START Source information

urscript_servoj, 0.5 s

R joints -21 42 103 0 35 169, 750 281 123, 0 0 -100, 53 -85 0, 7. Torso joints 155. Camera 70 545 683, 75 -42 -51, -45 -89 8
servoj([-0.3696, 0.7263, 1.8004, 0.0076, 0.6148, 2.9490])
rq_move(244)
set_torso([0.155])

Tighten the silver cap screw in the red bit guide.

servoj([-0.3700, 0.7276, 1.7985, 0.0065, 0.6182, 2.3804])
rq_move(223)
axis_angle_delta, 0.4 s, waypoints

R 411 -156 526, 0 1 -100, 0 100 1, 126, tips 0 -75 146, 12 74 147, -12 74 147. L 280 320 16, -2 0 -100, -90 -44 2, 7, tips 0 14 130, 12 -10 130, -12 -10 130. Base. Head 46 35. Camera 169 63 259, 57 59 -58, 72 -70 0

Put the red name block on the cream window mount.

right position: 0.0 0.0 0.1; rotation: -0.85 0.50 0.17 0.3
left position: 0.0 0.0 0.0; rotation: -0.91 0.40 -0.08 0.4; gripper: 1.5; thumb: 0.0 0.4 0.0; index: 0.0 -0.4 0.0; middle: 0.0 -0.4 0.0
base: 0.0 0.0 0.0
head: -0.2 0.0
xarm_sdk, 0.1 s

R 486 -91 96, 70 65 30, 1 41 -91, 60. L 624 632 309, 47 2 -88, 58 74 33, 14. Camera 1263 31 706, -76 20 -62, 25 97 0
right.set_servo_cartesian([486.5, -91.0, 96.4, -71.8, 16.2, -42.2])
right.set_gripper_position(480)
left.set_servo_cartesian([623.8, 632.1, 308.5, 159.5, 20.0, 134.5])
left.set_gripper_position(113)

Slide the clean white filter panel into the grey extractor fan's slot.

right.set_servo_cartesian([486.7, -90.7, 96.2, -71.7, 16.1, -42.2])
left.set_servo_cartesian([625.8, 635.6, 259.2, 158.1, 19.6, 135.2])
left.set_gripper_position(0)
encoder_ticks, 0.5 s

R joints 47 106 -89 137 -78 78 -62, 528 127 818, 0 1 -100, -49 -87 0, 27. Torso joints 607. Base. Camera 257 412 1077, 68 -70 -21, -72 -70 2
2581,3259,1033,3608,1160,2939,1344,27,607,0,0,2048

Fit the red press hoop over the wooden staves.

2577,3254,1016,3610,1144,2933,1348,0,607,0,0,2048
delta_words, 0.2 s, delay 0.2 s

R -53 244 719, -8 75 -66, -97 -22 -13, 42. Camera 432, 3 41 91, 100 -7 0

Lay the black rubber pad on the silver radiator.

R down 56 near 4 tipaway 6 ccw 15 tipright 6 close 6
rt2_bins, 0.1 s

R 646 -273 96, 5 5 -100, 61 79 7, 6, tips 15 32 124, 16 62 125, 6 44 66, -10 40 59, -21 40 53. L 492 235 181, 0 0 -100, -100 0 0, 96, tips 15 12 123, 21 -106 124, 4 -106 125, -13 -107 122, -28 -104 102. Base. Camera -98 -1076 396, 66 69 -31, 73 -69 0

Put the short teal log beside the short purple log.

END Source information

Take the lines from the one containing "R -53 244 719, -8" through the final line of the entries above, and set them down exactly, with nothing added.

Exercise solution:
R -53 244 719, -8 75 -66, -97 -22 -13, 42. Camera 432, 3 41 91, 100 -7 0

Lay the black rubber pad on the silver radiator.

R down 56 near 4 tipaway 6 ccw 15 tipright 6 close 6
rt2_bins, 0.1 s

R 646 -273 96, 5 5 -100, 61 79 7, 6, tips 15 32 124, 16 62 125, 6 44 66, -10 40 59, -21 40 53. L 492 235 181, 0 0 -100, -100 0 0, 96, tips 15 12 123, 21 -106 124, 4 -106 125, -13 -107 122, -28 -104 102. Base. Camera -98 -1076 396, 66 69 -31, 73 -69 0

Put the short teal log beside the short purple log.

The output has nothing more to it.